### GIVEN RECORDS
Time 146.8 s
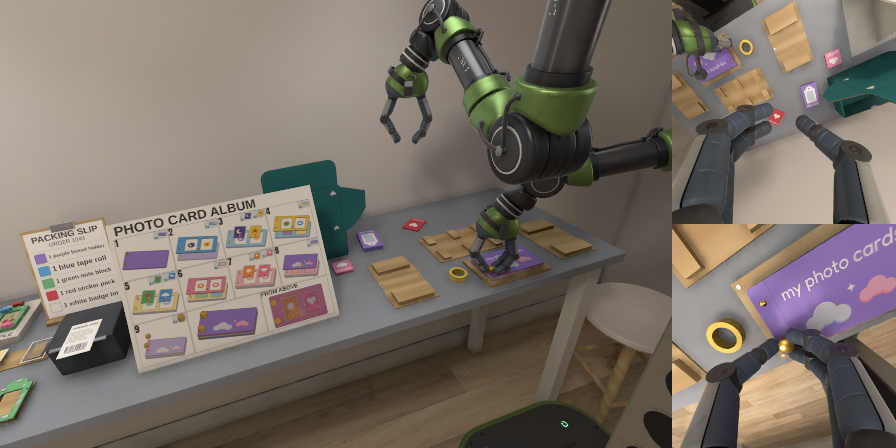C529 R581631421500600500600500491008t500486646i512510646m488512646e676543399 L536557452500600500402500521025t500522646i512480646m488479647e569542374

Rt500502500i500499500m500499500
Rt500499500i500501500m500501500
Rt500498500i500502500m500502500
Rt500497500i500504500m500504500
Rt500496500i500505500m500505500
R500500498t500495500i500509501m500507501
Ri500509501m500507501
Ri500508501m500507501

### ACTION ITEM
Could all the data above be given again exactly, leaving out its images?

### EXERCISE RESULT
Time 146.8 s
C529 R581631421500600500600500491008t500486646i512510646m488512646e676543399 L536557452500600500402500521025t500522646i512480646m488479647e569542374

Rt500502500i500499500m500499500
Rt500499500i500501500m500501500
Rt500498500i500502500m500502500
Rt500497500i500504500m500504500
Rt500496500i500505500m500505500
R500500498t500495500i500509501m500507501
Ri500509501m500507501
Ri500508501m500507501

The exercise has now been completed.